St. Marie is a town in Green Lake County, Wisconsin, United States. The population was 352 at the 2020 census.

==History==
First moving to neighboring Princeton in 1845, a man named John Shaw filed a plat for the town in 1851. The town took its name from a local Marian church.

==Geography==
According to the United States Census Bureau, the town has a total area of 33.5 square miles (86.8 km^{2}), of which 33.5 square miles (86.8 km^{2}) is land and 0.04 square mile (0.1 km^{2}) (0.06%) is water.

==Demographics==
As of the census of 2000, there were 341 people, 135 households, and 98 families residing in the town. The population density was 10.2 people per square mile (3.9/km^{2}). There were 170 housing units at an average density of 5.1 per square mile (2.0/km^{2}). The racial makeup of the town was 99.12% White, 0.29% African American, and 0.59% from two or more races.

There were 135 households, out of which 30.4% had children under the age of 18 living with them, 65.9% were married couples living together, 4.4% had a female householder with no husband present, and 27.4% were non-families. 26.7% of all households were made up of individuals, and 11.9% had someone living alone who was 65 years of age or older. The average household size was 2.53 and the average family size was 3.02.

In the town, the population was spread out, with 24.3% under the age of 18, 5.3% from 18 to 24, 24.0% from 25 to 44, 32.0% from 45 to 64, and 14.4% who were 65 years of age or older. The median age was 43 years. For every 100 females, there were 107.9 males. For every 100 females age 18 and over, there were 111.5 males.

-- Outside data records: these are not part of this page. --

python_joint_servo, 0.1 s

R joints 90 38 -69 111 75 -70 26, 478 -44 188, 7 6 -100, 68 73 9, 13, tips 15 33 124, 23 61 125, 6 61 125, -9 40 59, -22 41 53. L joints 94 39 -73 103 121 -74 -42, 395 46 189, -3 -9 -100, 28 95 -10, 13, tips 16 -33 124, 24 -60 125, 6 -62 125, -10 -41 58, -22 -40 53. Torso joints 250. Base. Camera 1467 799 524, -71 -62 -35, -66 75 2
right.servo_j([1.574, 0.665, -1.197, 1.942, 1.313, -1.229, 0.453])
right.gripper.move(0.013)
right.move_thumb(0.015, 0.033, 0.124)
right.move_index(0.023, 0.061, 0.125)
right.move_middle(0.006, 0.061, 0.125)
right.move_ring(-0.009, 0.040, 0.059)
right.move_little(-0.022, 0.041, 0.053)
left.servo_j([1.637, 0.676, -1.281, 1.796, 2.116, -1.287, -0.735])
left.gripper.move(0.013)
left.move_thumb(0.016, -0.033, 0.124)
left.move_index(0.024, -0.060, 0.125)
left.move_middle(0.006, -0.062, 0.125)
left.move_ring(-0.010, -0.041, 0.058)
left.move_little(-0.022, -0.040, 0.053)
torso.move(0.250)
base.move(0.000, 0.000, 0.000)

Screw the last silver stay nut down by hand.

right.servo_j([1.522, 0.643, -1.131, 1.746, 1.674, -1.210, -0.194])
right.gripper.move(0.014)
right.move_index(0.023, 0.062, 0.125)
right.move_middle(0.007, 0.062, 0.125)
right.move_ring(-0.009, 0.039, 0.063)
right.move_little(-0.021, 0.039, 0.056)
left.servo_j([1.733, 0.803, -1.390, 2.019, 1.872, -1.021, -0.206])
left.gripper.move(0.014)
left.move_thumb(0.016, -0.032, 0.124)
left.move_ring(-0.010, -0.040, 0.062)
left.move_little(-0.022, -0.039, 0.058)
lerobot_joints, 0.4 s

The median income for a household in the town was $40,417, and the median income for a family was $46,250. Males had a median income of $30,179 versus $20,682 for females. The per capita income for the town was $17,998. About 2.0% of families and 2.0% of the population were below the poverty line, including none of those under age 18 and 9.3% of those age 65 or over.

==Education==
The vast majority of St. Marie town is served by Princeton School District, while sections lie within Green Lake School District and Berlin Area School District.